Die Eisnacht von Samstag auf Sonntag (allein 1500 glättebedingte Unfälle in Nordrhein-Westfalen) hat im Dienstbezirk der Polizei Prüm keine Karambolagen verursacht: Nur ein Auto, teilen die Beamten mit, habe gegen vier Uhr am Sonntag zwischen Gönnersdorf und Lissendorf quergestanden, die Streifenbesatzung und der Fahrer brachten es gemeinsam wieder in die Spur.

Der mittelstarke Schneefall aus der vorigen Woche, noch vor der Eisglätte von Samstag, und die vielerorts zu lesenden Schlagzeilen veranlassten Hubert Tautges, den Gemeindechef des Dorfs mit dem so wunderbar passenden Namen Winterspelt, zu einem Gedicht - "Plötzlich Winter" hat er es überschrieben.

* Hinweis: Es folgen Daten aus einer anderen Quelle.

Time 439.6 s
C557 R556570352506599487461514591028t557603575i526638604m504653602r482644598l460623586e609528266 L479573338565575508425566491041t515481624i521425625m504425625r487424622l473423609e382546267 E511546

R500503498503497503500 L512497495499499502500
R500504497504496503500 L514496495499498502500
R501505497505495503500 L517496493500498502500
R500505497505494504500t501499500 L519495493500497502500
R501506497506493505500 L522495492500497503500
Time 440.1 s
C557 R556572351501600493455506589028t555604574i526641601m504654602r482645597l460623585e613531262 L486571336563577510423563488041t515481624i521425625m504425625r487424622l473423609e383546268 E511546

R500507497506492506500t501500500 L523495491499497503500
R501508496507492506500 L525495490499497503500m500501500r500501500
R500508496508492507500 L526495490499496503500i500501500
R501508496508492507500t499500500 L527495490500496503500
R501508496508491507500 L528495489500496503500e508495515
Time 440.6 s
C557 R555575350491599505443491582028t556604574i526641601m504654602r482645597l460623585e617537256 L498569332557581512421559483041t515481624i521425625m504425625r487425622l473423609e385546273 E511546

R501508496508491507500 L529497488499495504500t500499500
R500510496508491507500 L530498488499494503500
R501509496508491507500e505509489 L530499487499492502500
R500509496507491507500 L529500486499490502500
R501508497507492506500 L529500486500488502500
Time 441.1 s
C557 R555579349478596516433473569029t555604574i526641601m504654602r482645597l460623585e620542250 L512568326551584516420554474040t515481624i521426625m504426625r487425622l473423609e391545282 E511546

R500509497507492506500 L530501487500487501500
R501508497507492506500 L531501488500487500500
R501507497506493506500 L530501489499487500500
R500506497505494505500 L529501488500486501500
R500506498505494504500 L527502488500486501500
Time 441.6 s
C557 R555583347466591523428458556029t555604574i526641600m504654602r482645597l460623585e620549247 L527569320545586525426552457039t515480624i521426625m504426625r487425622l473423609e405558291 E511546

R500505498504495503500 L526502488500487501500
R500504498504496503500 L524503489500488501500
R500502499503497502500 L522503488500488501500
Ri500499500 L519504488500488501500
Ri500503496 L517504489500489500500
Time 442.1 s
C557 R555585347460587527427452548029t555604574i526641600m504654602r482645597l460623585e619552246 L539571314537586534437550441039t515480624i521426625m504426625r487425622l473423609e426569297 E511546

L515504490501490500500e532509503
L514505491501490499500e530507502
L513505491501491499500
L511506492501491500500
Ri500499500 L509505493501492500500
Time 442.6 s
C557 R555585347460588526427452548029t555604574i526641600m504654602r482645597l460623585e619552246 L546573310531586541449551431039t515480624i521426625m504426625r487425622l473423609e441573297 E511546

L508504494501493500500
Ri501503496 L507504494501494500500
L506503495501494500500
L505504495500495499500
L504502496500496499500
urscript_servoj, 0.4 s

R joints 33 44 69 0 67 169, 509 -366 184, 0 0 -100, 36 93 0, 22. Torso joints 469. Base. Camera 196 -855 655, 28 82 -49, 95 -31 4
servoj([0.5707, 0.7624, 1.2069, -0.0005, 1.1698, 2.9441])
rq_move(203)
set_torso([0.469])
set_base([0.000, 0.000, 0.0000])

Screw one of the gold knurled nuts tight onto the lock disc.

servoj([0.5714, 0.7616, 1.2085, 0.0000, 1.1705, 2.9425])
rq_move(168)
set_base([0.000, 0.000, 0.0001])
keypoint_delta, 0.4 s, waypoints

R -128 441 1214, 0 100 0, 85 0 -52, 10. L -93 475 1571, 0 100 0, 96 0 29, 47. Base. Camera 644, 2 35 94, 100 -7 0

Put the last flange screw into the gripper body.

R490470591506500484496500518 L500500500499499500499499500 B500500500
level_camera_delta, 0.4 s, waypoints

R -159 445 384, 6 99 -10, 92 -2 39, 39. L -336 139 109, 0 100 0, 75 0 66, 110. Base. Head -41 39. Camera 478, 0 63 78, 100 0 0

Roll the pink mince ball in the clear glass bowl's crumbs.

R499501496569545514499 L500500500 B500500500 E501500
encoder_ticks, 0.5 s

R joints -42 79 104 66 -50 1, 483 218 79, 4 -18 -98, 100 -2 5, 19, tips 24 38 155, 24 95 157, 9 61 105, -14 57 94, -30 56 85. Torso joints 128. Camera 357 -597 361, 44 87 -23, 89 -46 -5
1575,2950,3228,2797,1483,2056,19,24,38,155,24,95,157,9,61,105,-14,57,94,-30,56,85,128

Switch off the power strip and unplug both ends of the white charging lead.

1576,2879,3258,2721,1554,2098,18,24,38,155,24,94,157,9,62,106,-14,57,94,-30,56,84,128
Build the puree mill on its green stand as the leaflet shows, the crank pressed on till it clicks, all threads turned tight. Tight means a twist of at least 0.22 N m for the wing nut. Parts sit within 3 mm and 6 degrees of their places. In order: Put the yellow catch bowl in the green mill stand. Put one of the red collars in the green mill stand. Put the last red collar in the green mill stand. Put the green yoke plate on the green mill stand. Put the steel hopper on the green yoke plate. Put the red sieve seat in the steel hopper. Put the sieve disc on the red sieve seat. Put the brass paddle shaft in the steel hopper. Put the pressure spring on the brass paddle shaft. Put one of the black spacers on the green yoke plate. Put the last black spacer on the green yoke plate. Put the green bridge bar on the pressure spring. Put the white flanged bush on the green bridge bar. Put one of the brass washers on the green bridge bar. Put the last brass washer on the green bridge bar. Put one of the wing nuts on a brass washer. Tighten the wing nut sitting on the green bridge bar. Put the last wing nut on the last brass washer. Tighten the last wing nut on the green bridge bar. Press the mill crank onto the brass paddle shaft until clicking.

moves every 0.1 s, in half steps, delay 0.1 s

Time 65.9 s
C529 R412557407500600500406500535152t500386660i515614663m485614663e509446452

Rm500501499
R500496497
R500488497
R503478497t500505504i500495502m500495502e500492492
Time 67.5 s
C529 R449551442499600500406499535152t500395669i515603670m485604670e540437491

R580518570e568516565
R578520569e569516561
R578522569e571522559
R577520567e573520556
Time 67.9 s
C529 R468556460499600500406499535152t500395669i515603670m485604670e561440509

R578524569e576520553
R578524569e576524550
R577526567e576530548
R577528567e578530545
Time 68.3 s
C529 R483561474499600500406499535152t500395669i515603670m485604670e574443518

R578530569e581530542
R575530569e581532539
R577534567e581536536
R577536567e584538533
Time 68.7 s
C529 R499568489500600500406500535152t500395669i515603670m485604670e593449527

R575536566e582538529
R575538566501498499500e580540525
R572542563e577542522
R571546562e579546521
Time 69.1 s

"Das ist mir eben eingefallen, als ich was von Winter-Chaos gehört hatte", sagt Tautges. Dabei sei doch noch kaum was vom Himmel gefallen. Anders gesagt: "Darüber hätten wir zu unserer Kinder- und Jugendzeit gelacht."

Und das sind seine gereimten Zeilen, die wir allen Lesern zur Lektüre bereitstellen wollen:
Oh je - wie ich seh‘ - Schnee/
Überrascht sind nicht nur Kinder - plötzlich wieder Winter/
Menschen fahren zahlreich fort - freuen sich auf Wintersport/
Winterdienst hat Tag und Nacht - alle Straßen freigemacht/ Manche Halter nicht begreifen - Auto noch mit Sommerreifen/ Schnee-Chaos schreien viele prompt - nur was, wenn wirklich Winter kommt?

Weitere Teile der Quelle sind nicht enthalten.